Social media platforms overall have taken less aggressive stances on fact-checking election falsehoods after an ongoing campaign by Republican lawmakers and their allies to attack the ways information was flagged by elected officials and researchers and how platforms responded.

“I think X really kind of sticks out as a place where that change has been striking, and for it to come from the very top kind of just shows how much of an issue it is,” said Mekela Panditharatne, senior counsel for the Brennan Center’s elections and government program.

Musk shared a video that used an AI-generated voice for Kamala Harris, which raised concerns that it could fool some people into thinking it was real. Musk and the video creator defended it as parody.

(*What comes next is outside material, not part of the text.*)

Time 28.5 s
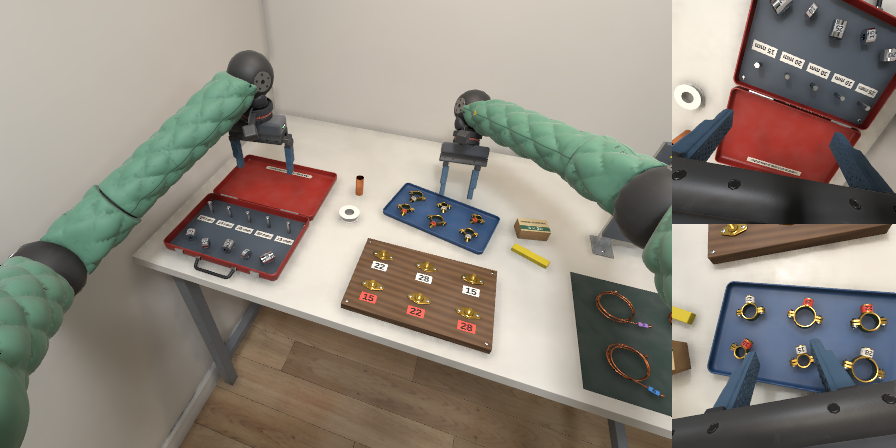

He has also written multiple times claiming that non-citizens are voting in US elections, which is illegal except in a few local elections. There are few instances of non-citizens voting, or even registering to vote. In late July, he shared a video of Elizabeth Warren talking about a pathway to citizenship for the millions of undocumented people living in the US. “As I was saying, they’re importing voters,” he said, a nod to “great replacement” theory.

Grok, the platform’s artificial intelligence chatbot that Musk has billed as an “anti-woke” antidote to left-biased chatbots, has spread false information that ballot deadlines had passed in nine states, meaning the vice-president could not get on the ballot in those places, which is untrue. Secretaries of state are urging Musk to fix this issue for the chatbot, which does not have election information guardrails that other chatbots like ChatGPT do.

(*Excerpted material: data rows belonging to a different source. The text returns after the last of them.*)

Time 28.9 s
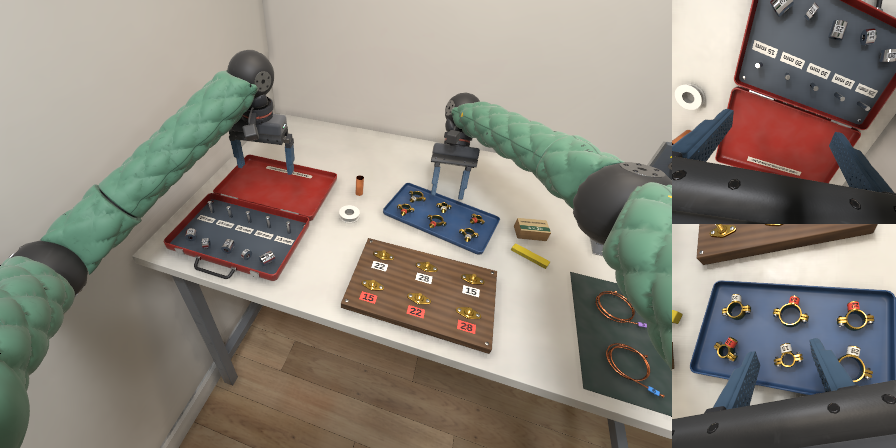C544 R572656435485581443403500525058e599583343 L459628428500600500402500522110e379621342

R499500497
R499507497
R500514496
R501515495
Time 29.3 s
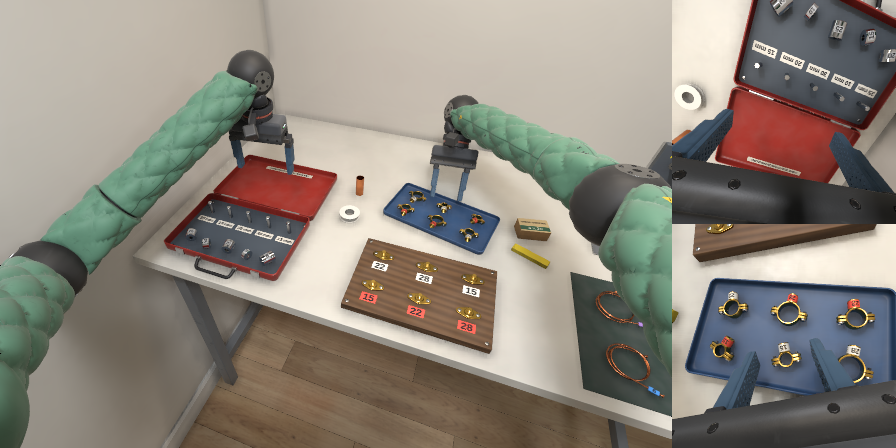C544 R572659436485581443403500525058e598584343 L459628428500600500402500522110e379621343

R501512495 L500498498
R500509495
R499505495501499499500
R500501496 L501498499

“It’s important that social media companies, especially those with global reach, correct mistakes of their own making – as in the case of the Grok AI chatbot simply getting the rules wrong,” Minnesota secretary of state Steve Simon told the Washington Post. “Speaking out now will hopefully reduce the risk that any social media company will decline or delay correction of its own mistakes between now and the November election.”

Off the platform, a political action committee Musk created is mining personal information from voters in key states in what appears to users to initially look like a voter registration portal, CNBC reported. America Pac, a pro-Trump group backed by Musk’s enormous wealth, is targeting swing states voters. The data scraping is now being investigated by at least two states.

Despite his endless claims about election fraud, Musk told the Atlantic this month he would accept the results of the 2024 election – with a caveat.

“If there are questions of election integrity, they should be properly investigated and neither be dismissed out of hand nor unreasonably questioned,” he said. “If, after review of the election results, it turns out that Kamala wins, that win should be recognized and not disputed.”